We selected the sample from the 1996 Register of the British Confederation of Psychotherapists (BCP), which contains the names and addresses of approximately 800 practitioners with adults and information about their training institutes. A random one-in-two sample of 400 was generated using random number tables from the alphabetical list of practitioners working with adults. The questionnaire was anonymous. Respondents were sent a postcard to return under separate cover to indicate that they had replied. Non-responders were posted a second questionnaire in order to improve the response rate.

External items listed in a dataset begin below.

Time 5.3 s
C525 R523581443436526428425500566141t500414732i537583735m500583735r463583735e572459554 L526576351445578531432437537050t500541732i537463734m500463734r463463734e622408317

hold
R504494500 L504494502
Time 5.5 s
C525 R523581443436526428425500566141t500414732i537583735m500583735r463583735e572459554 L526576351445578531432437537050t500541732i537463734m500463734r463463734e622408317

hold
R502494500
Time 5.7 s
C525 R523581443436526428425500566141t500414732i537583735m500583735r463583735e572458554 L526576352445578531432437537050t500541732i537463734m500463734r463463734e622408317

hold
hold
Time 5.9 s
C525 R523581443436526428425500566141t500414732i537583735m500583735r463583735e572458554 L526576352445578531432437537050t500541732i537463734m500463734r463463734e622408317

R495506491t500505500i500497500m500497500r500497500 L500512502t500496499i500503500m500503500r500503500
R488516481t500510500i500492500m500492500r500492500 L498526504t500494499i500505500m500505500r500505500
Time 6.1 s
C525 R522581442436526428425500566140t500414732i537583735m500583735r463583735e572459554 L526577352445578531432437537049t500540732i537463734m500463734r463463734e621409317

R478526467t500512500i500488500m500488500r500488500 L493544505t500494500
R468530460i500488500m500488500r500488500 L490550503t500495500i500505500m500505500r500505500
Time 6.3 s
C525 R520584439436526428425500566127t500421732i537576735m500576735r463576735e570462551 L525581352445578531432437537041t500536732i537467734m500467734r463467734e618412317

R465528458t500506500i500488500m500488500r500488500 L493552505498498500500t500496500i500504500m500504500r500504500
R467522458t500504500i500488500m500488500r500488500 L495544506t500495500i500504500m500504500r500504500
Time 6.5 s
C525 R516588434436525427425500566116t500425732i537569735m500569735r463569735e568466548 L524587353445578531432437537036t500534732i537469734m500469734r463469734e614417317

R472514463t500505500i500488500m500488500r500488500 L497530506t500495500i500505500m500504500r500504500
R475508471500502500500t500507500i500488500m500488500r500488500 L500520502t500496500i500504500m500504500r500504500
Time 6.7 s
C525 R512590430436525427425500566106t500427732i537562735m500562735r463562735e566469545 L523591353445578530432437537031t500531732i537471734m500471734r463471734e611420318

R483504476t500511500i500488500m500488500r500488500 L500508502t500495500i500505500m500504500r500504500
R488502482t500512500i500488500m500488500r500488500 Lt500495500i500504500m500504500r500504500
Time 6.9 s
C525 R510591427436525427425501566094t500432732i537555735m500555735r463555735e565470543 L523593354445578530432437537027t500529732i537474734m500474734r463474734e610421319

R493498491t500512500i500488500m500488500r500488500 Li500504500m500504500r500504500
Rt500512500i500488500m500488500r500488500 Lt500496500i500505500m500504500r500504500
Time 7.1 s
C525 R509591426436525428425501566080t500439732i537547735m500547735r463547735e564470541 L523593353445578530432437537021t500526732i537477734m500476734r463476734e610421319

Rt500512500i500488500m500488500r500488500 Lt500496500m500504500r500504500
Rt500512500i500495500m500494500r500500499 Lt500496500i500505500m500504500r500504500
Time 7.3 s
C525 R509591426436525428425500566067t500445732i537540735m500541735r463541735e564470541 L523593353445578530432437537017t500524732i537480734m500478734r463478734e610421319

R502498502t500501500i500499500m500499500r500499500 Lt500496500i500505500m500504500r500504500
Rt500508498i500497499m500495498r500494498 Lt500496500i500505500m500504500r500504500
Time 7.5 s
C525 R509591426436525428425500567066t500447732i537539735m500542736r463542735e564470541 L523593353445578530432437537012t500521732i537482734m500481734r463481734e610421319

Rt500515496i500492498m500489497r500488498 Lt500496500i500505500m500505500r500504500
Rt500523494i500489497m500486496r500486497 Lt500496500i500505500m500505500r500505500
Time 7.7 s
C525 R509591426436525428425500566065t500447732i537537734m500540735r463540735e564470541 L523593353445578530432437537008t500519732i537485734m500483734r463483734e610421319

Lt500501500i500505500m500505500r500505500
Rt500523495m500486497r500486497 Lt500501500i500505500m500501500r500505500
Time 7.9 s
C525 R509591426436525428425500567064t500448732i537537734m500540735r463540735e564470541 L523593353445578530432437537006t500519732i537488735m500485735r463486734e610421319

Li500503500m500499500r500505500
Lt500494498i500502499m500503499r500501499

We used a postal questionnaire to target a large sample of psychotherapists. This comprised both forced-choice and open-ended questions. However, we recognised that the information collected would not do justice to the complexity of therapeutic work itself, therefore respondents were offered follow-up interviews during which they could give more in-depth views. The use of both techniques is preferable to either in isolation. Qualitative data from the interviews are reported separately (Phillips et al, 2001). The questionnaire covered socio-demographic details of respondents, their experience as training analysts and psychotherapists if applicable, their experience of working with gay and lesbian clients and their attitudes towards the rights of gays and lesbians. Individuals who wished to comment on the questionnaire without completing it in full were invited to respond in this way.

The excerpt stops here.